Auburn's 8-win regular season qualified a post-season bowl and the Tigers were selected by the Chick-fil-A Bowl to face the ACC's Clemson Tigers, with both teams' defenses being ranked in the top 10. Auburn changed their offense for this game, moving to new offensive coordinator Tony Franklin's spread offense in eight practices. Auburn won the game in overtime with a 7-yard touchdown run by quarterback Kodi Burns. The 23–20 victory in 2007 was the first Peach Bowl to require overtime and Auburn now has a 3–1 record in the bowl. This bowl appearance marked Auburn's eighth consecutive appearance; the second longest streak in school history behind the 9-year stretch from 1982 to 1990.

|  | 1 | 2 | 3 | 4 | OT | Total |
|---|---|---|---|---|---|---|
| #15 Clemson Tigers | 0 | 7 | 0 | 10 | 3 | 20 |
| #22 Auburn Tigers | 3 | 0 | 7 | 7 | 6 | 23 |

===National awards===
- Broyles Award Finalist – Will Muschamp (DC)

====Freshman All-Americans====

|  | Sporting News | Rivals.com | Scout.com | CollegeFootballNews.com |
|---|---|---|---|---|
| First Team | Lee Ziemba (OL) Ryan Shoemaker (P) | Lee Ziemba (OL) Ryan Shoemaker (P) | Lee Ziemba (OL) | Lee Ziemba (OL) |
| Second Team | Zac Etheridge (S) | Zac Etheridge (S) | Wes Byrum (K) | Ryan Pugh (OL) Ryan Shoemaker (P) |
| Honorable Mention | Wes Byrum (K) Craig Stevens (LB) |  | Ryan Pugh (OL) Chaz Ramsey (OL) Zac Etheridge (S) | Chaz Ramsey (OL) |

===Conference awards===
- Associated Press All-SEC Team
  - First Team – Pat Sims (DT)
  - Second Team – Quentin Groves (DE), Ryan Shoemaker (P), Patrick Lee (CB)
- Coaches' All-SEC
  - First Team – Quentin Groves (DE)
  - Second Team – Ryan Shoemaker (P)
- Coaches' All-SEC Freshman Team – Ryan Pugh (OL), Chaz Ramsey (OL), Lee Ziemba (OL), Antoine Carter (DE), Zac Etheridge (S), Ryan Shoemaker (P)

===Coaching changes===
Following the close of the regular season, head coach Tommy Tuberville was offered a two-year contract extension that was verbally accepted on December 4, 2007. One week later, offensive coordinator Al Borges announced his resignation following a meeting late the previous week with Tuberville. On December 12, Auburn announced Tony Franklin, the offensive coordinator for the Troy Trojans, as Borges' replacement. With only 8 days of practice prior to the bowl, the new spread offense proved quite effective as Auburn posted 423 yards of offense (233 passing / 190 rushing), besting their season average in all offensive categories despite playing against the #6 defense in the nation.

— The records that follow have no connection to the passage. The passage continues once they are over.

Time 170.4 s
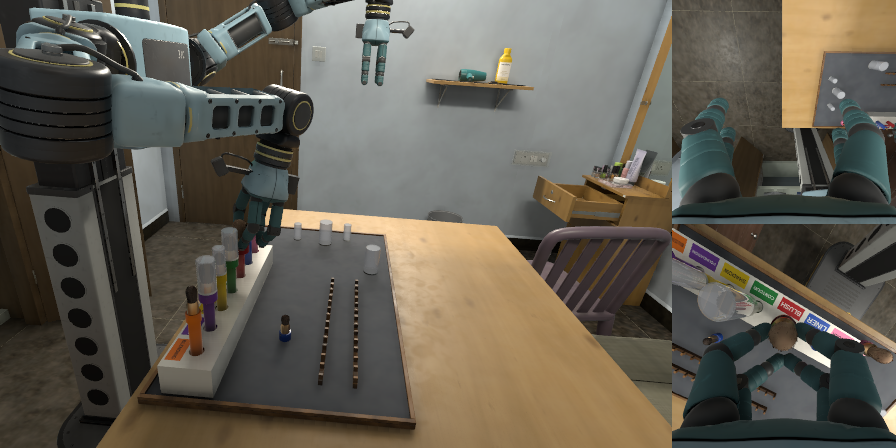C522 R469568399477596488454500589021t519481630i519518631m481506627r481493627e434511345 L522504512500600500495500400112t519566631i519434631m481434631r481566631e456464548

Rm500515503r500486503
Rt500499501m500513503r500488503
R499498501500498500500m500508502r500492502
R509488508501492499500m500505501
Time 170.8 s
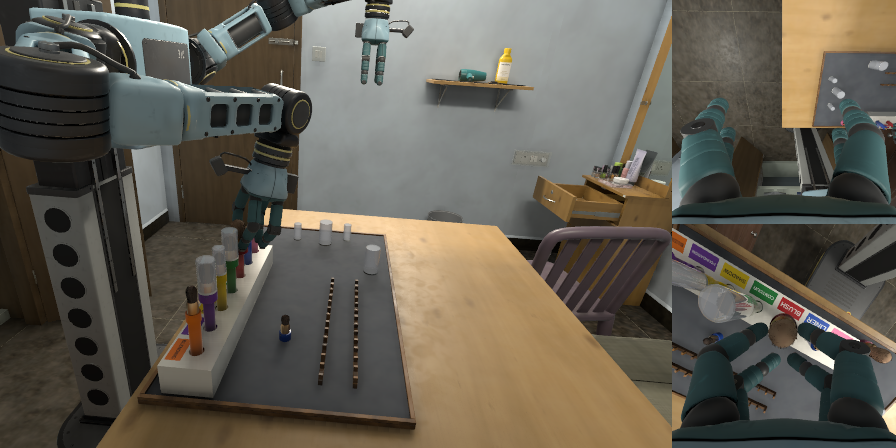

Days following the Chick-fil-A Bowl, defensive coordinator Will Muschamp interviewed for and accepted the vacant defensive coordinator position with the Texas Longhorns. On January 17, 2008, Auburn named Pittsburgh's Paul Rhoads as the new defensive coordinator.